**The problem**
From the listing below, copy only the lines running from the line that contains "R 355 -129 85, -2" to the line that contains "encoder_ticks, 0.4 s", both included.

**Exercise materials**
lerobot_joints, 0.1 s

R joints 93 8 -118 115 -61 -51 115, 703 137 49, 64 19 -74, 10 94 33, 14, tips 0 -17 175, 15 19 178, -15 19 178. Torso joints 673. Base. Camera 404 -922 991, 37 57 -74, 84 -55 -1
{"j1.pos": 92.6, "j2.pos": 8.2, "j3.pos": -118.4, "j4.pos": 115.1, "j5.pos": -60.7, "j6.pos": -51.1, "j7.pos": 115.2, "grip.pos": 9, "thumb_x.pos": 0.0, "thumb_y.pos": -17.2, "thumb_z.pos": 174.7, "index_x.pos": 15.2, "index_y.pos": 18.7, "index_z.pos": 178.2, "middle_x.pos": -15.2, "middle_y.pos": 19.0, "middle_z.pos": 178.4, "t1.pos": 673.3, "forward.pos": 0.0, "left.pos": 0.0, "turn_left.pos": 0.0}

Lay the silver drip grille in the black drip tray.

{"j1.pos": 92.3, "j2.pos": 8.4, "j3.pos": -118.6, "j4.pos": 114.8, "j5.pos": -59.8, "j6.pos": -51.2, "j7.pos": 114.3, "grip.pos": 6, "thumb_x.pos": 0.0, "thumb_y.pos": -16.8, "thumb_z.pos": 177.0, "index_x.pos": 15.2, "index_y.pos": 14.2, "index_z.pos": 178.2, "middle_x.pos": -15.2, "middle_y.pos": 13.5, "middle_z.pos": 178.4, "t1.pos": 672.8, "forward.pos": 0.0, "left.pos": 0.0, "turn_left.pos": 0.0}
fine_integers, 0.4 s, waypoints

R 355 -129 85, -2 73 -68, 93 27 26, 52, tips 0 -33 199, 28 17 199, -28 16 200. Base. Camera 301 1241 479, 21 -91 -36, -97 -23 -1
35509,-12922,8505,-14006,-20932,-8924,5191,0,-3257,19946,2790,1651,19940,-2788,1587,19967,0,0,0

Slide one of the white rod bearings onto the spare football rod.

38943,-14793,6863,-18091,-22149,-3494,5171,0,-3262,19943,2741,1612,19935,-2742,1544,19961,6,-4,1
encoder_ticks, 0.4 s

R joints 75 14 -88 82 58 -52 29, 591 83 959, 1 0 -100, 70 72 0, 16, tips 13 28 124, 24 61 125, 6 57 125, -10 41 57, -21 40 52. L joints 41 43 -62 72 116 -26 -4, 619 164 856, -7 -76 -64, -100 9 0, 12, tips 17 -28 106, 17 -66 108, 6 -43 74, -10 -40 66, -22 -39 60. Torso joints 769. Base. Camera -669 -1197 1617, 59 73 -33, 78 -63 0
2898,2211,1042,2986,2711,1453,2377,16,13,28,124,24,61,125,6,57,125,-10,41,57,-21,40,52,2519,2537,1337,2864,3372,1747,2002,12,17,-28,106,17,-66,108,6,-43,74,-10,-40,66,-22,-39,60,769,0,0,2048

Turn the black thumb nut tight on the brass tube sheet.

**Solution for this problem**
R 355 -129 85, -2 73 -68, 93 27 26, 52, tips 0 -33 199, 28 17 199, -28 16 200. Base. Camera 301 1241 479, 21 -91 -36, -97 -23 -1
35509,-12922,8505,-14006,-20932,-8924,5191,0,-3257,19946,2790,1651,19940,-2788,1587,19967,0,0,0

Slide one of the white rod bearings onto the spare football rod.

38943,-14793,6863,-18091,-22149,-3494,5171,0,-3262,19943,2741,1612,19935,-2742,1544,19961,6,-4,1
encoder_ticks, 0.4 s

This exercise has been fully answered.